Abstract

To evaluate the impact of case mix variation on the performance of the Acute Physiology and Chronic Health Evaluation (APACHE) II using measures of calibration and discrimination. APACHE II data were collected prospectively at the surgical intensive care unit of the University of Vermont on all adult admissions over an 8-yr period (excluding cardiac surgical patients, burn patients, and patients < 16 yrs of age). The original case mix was systematically varied to create 2,000 different case mixes ranging in mortality between 5% and 18% using a computer-intensive resampling algorithm.

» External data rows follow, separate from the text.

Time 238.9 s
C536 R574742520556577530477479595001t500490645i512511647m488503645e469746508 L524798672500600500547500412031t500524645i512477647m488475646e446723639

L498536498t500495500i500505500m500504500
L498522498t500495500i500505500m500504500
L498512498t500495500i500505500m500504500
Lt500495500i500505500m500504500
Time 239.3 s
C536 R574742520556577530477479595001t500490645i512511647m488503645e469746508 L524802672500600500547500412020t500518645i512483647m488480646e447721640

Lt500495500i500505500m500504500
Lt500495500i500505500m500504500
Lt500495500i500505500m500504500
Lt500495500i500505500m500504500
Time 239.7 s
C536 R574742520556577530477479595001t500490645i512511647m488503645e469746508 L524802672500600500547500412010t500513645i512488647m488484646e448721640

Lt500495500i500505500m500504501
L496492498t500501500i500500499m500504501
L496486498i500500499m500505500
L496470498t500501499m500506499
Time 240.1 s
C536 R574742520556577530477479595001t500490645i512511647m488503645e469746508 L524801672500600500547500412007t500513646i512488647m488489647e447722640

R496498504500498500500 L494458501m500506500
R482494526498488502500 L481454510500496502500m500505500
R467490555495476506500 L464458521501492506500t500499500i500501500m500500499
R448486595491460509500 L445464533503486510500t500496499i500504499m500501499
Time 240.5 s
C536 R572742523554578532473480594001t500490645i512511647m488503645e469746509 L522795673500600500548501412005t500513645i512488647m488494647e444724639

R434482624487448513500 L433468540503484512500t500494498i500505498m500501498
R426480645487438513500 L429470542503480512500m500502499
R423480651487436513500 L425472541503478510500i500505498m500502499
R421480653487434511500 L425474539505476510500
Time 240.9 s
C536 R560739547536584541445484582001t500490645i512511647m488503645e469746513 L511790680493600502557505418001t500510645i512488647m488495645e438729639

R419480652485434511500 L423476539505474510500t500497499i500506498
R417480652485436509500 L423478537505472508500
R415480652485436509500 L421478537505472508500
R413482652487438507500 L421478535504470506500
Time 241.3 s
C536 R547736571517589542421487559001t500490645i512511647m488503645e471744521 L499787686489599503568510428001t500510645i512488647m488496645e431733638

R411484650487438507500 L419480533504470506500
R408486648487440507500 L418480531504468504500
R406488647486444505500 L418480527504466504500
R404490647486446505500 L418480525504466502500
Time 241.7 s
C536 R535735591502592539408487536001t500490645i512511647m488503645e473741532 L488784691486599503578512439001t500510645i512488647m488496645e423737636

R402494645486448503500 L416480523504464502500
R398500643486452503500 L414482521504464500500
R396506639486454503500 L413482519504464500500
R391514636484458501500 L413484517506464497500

The area under the receiver operating characteristic curve and the Hosmer-Lemeshow C statistic were derived for each of the simulated case mixes with bootstrapping. The surgical intensive care unit at a 450-bed teaching hospital. A group of 6,806 adult surgical patients excluding cardiac surgical patients and burn patients. Simulated data sets were created from a database of patients treated at a single institution to test the hypothesis that the performance of APACHE II is stable across a clinically reasonable range of mortality rates. The discrimination and calibration of APACHE II varied with case mix. The discrimination of APACHE II is not independent of case mix. However, the variability of the Hosmer-Lemeshow statistic as a function of the case mix may simply reflect the limitations of this goodness of fit statistic to assess model calibration. Because the discrimination of APACHE II is a function of case mix, caution should be exercised when using APACHE II-based adjusted mortality rates to compare intensive care units with widely divergent case mixes.